Buttigieg Touring New York Rail Tunnel as $11B Project Looms

Commuters driving through the Holland Tunnel from New Jersey to New York, in this 2012 file photo. (Reuters/Eduardo Munoz/File)

Secretary Transportation Pete Buttigieg was to tour the century-old rail tunnel connecting New York and New Jersey Monday as a long-delayed project to build a new tunnel gains steam.

Buttigieg was scheduled to join Democratic New York Sen. Chuck Schumer and others in the New York and New Jersey Congressional delegation after the tour Monday morning to discuss next steps, including funding for the $11 billion project.

The federal government gave the tunnel project key environmental approvals last month necessary to secure federal grants. That had been a sticking point during the Trump administration, as Schumer and others had accused Trump of purposely delaying the environmental approval for political reasons, a charge administration officials denied.

The existing tunnel is more than 110 years old and prone to problems and delays due to aging infrastructure.

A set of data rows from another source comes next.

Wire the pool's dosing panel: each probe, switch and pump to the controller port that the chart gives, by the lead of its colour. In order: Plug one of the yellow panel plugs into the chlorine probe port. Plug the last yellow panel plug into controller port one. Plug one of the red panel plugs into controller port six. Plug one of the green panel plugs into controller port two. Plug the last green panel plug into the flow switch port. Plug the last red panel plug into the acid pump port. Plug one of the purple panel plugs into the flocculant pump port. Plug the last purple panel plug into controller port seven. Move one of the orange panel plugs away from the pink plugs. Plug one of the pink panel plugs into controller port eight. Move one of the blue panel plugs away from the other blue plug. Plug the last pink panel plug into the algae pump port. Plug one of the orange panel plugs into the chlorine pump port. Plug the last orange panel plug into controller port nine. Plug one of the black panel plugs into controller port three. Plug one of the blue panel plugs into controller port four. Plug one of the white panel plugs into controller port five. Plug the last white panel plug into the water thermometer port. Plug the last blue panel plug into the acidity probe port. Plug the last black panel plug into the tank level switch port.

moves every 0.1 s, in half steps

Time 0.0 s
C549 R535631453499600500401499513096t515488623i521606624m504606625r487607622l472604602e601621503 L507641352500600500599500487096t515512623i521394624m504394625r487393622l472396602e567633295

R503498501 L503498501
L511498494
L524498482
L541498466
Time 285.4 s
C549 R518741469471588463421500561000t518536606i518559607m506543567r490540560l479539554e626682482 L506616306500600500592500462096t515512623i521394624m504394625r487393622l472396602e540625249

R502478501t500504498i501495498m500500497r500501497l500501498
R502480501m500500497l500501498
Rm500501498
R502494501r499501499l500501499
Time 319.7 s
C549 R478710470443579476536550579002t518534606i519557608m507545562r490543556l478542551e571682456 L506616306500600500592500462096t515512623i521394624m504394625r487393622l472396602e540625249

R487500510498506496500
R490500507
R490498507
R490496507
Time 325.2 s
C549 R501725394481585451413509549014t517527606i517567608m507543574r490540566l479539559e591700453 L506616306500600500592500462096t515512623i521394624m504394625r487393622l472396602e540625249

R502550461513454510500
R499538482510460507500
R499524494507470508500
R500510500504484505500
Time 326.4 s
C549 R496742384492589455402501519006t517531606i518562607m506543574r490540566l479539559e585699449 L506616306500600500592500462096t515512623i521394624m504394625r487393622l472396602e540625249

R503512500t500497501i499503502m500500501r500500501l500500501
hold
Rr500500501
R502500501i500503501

Saltwater intrusion from Superstorm Sandy in 2012 accelerated the tunnel’s deterioration and forced Amtrak, which owns the tunnel, to embark on costly repairs to keep it functioning reliably.

Hundreds of trains and hundreds of thousands of passengers pass through the tunnel per day during normal times, and delays can ripple up and down the East Coast between Boston and Washington, D.C. Once primary construction begins, the tunnel could take as long as six or seven years to complete.

A new tunnel would allow the old tunnel to be overhauled, a process that would take roughly two years, and then returned to use. That could significantly increase rail capacity into and out of New York, though it would require additional tracks at New York’s Penn Station. A plan to expand and overhaul the station is in the early stages.